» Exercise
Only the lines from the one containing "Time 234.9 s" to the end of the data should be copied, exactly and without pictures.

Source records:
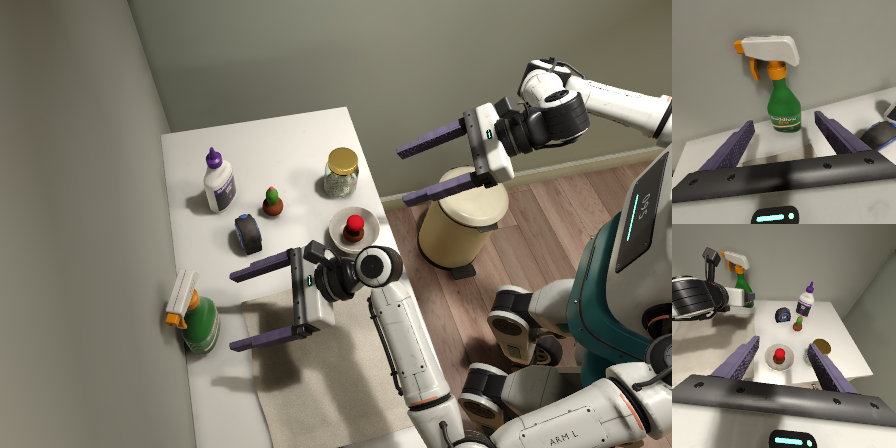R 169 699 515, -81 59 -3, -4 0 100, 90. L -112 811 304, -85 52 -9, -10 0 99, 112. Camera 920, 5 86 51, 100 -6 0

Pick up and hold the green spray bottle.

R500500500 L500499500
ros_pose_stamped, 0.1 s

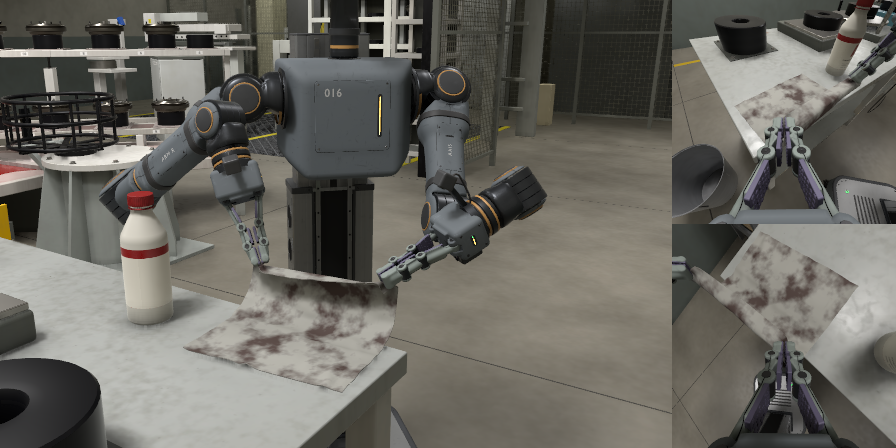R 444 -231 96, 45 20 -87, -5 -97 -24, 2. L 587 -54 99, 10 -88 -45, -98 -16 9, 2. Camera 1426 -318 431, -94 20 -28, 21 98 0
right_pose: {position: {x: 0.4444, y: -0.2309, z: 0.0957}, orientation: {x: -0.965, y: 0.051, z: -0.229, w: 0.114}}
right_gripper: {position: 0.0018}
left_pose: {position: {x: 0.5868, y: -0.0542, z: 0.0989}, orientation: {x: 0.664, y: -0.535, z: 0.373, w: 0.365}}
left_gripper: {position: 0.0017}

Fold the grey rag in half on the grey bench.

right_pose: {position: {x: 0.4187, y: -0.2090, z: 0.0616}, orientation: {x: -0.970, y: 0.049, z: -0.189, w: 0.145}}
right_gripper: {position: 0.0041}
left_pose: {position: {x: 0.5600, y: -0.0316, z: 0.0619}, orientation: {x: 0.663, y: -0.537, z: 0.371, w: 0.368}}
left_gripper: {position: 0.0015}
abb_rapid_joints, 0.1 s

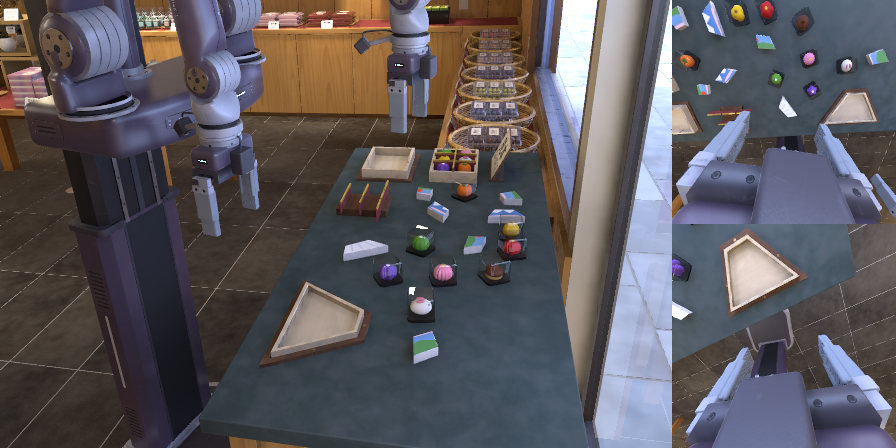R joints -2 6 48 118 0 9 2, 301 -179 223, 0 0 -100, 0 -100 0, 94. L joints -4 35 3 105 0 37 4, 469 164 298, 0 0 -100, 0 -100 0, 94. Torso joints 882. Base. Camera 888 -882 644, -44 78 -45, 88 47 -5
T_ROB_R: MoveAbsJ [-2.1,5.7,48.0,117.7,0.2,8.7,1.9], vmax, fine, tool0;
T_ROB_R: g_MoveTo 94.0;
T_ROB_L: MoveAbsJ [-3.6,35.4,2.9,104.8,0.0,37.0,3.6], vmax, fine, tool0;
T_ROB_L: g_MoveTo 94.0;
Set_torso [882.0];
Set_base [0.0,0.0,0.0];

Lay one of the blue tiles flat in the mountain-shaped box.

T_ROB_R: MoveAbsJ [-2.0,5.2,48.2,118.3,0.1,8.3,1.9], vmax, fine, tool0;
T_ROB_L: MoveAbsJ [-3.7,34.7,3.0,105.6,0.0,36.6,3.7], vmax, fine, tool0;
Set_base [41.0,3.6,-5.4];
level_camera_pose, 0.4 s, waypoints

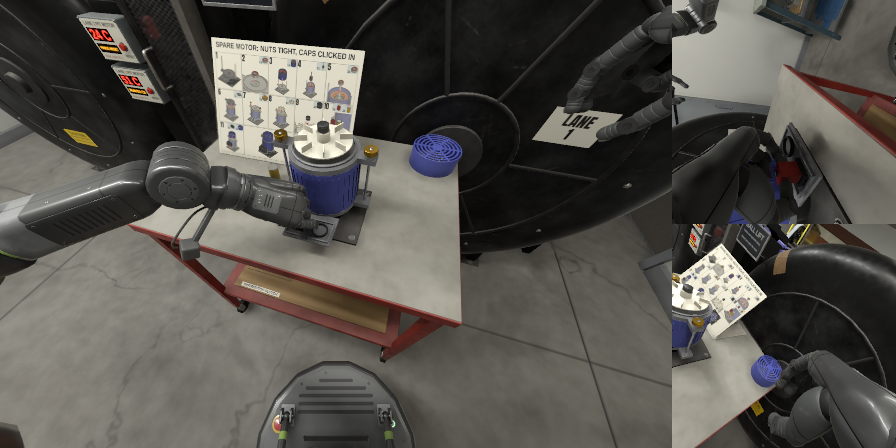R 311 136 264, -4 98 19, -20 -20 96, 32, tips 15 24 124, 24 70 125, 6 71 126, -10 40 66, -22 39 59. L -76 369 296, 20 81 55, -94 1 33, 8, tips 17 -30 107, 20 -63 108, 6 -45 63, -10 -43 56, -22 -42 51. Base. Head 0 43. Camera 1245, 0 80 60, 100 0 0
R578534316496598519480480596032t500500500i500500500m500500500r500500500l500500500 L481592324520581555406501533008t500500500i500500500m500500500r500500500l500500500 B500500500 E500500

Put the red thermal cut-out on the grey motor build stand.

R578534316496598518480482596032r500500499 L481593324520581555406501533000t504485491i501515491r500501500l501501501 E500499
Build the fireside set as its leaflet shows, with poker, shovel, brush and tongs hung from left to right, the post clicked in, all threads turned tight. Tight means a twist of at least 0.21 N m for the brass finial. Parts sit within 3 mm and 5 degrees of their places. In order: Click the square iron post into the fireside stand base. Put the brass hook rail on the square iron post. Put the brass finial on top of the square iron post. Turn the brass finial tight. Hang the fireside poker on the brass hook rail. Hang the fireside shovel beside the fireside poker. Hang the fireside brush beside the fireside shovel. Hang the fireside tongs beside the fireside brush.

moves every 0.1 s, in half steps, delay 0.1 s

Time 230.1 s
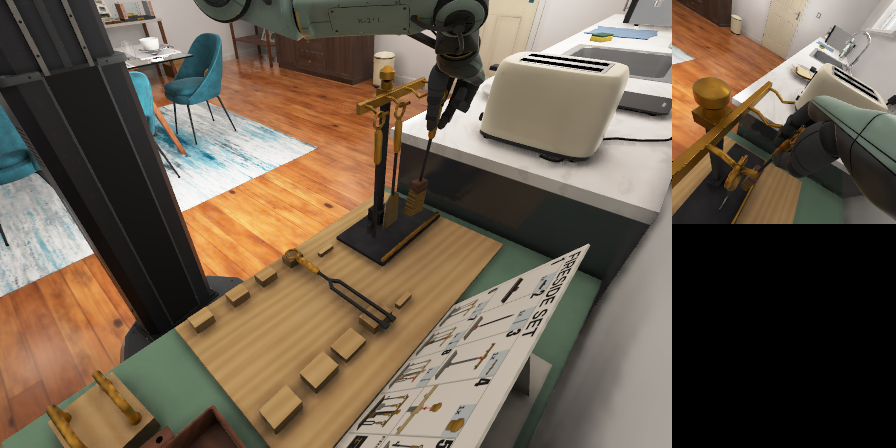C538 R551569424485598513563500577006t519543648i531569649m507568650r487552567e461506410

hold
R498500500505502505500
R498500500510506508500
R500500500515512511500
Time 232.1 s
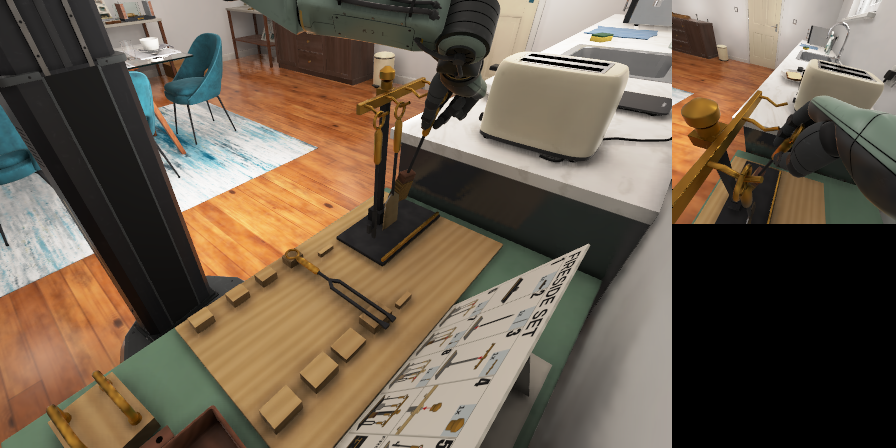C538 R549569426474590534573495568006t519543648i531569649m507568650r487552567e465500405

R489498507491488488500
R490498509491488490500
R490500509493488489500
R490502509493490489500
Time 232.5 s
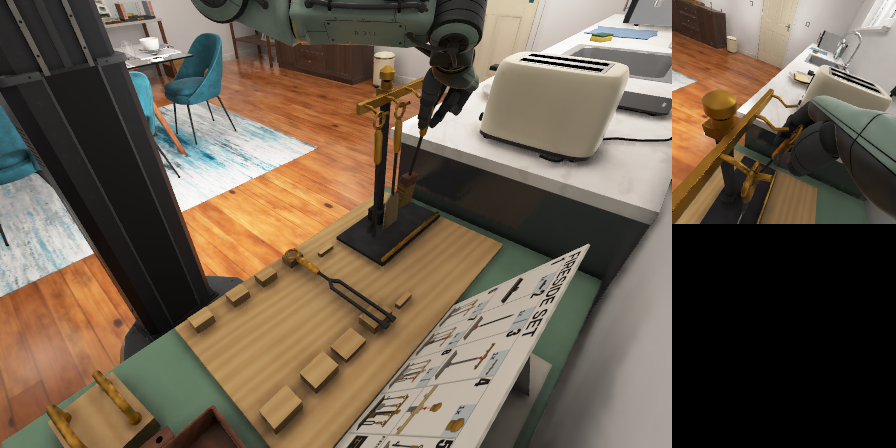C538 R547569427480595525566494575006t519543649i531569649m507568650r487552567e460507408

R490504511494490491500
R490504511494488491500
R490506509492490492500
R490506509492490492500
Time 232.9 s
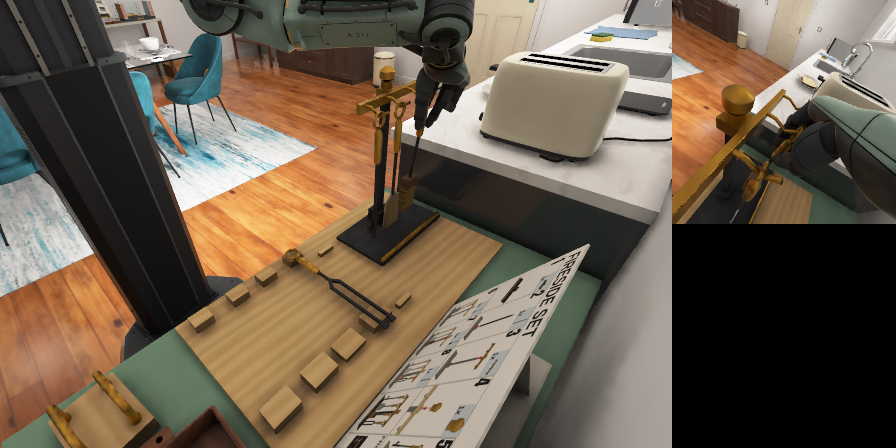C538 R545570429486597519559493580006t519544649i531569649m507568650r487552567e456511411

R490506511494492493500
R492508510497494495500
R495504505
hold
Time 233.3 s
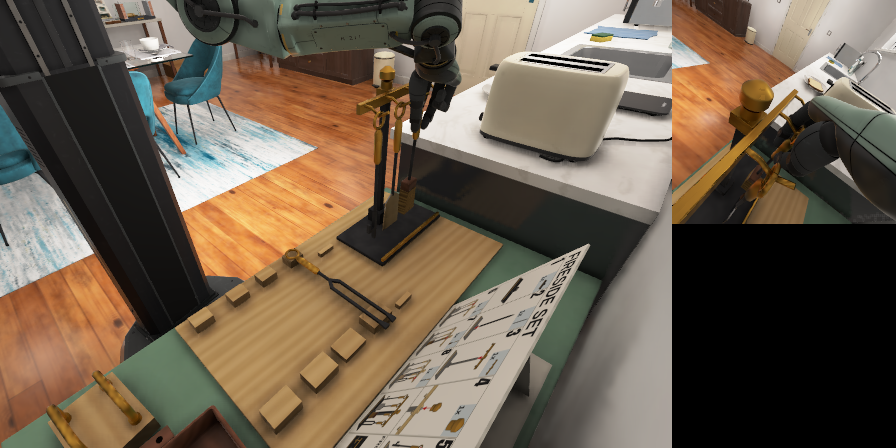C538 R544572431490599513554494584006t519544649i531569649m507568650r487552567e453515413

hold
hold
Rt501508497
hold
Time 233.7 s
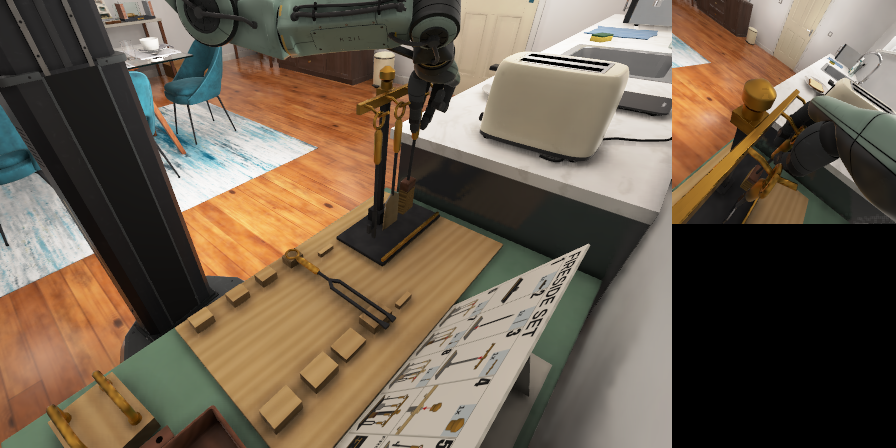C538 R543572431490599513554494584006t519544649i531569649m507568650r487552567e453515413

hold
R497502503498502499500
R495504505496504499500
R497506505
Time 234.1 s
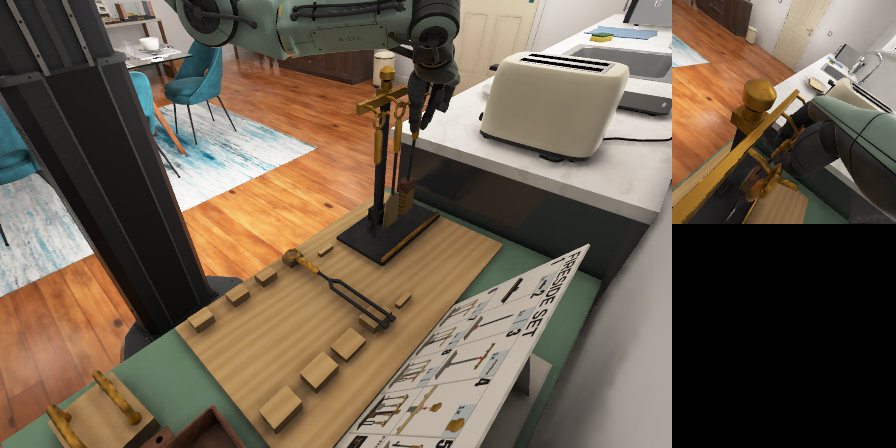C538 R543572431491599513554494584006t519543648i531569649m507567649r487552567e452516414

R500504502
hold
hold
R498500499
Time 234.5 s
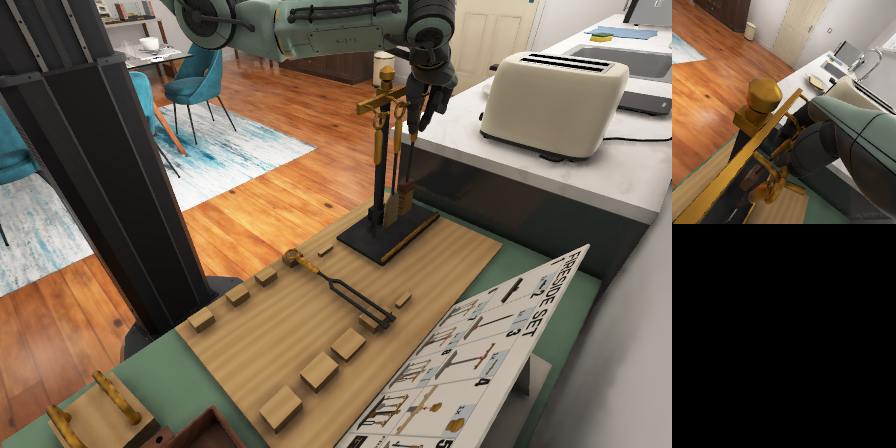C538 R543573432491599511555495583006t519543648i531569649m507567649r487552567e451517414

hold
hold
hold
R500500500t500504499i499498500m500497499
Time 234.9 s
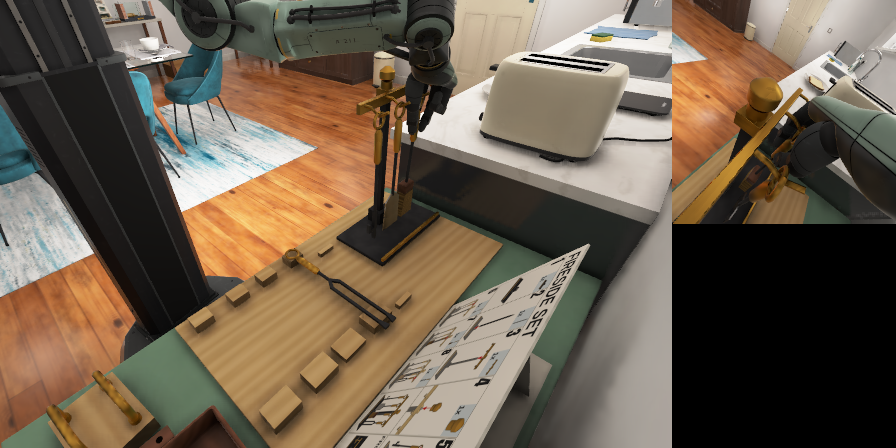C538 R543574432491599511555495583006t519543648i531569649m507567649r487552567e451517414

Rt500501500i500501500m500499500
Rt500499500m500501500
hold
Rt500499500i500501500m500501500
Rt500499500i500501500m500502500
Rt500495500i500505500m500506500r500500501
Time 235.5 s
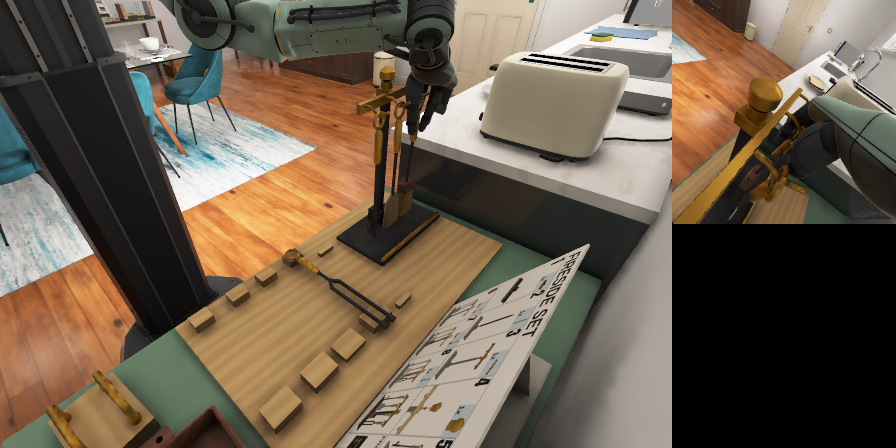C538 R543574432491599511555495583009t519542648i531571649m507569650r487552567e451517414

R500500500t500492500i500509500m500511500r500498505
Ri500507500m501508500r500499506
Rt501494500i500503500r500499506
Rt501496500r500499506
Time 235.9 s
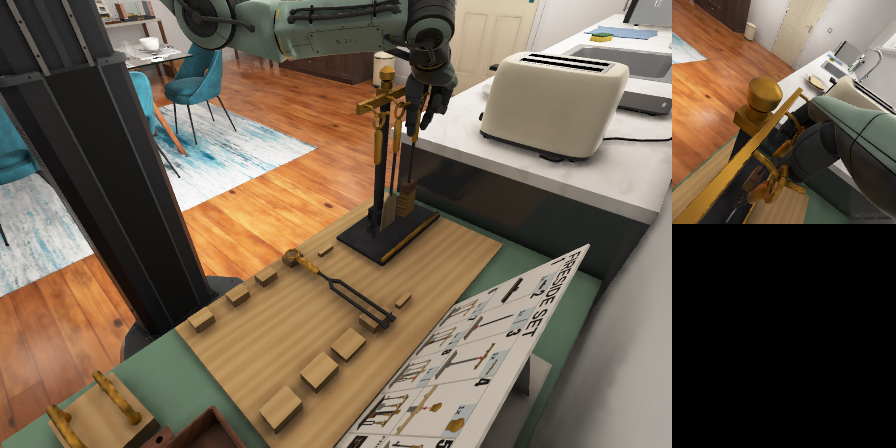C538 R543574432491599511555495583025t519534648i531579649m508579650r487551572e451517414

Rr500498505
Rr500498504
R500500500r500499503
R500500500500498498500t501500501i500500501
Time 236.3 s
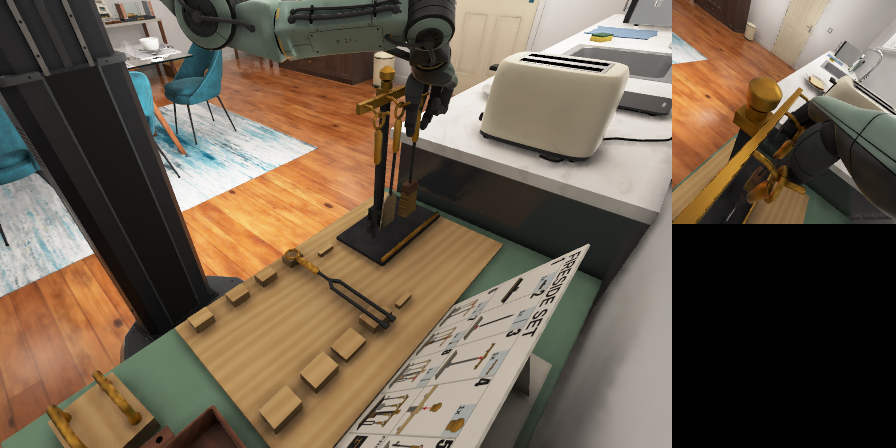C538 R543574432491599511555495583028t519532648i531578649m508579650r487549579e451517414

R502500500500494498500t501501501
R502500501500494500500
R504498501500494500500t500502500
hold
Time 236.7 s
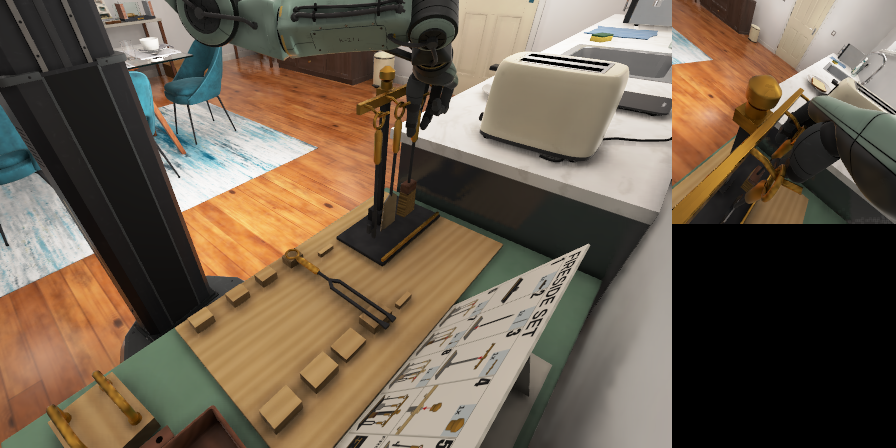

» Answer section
Time 234.9 s
C538 R543574432491599511555495583006t519543648i531569649m507567649r487552567e451517414

Rt500501500i500501500m500499500
Rt500499500m500501500
hold
Rt500499500i500501500m500501500
Rt500499500i500501500m500502500
Rt500495500i500505500m500506500r500500501
Time 235.5 s
C538 R543574432491599511555495583009t519542648i531571649m507569650r487552567e451517414

R500500500t500492500i500509500m500511500r500498505
Ri500507500m501508500r500499506
Rt501494500i500503500r500499506
Rt501496500r500499506
Time 235.9 s
C538 R543574432491599511555495583025t519534648i531579649m508579650r487551572e451517414

Rr500498505
Rr500498504
R500500500r500499503
R500500500500498498500t501500501i500500501
Time 236.3 s
C538 R543574432491599511555495583028t519532648i531578649m508579650r487549579e451517414

R502500500500494498500t501501501
R502500501500494500500
R504498501500494500500t500502500
hold
Time 236.7 s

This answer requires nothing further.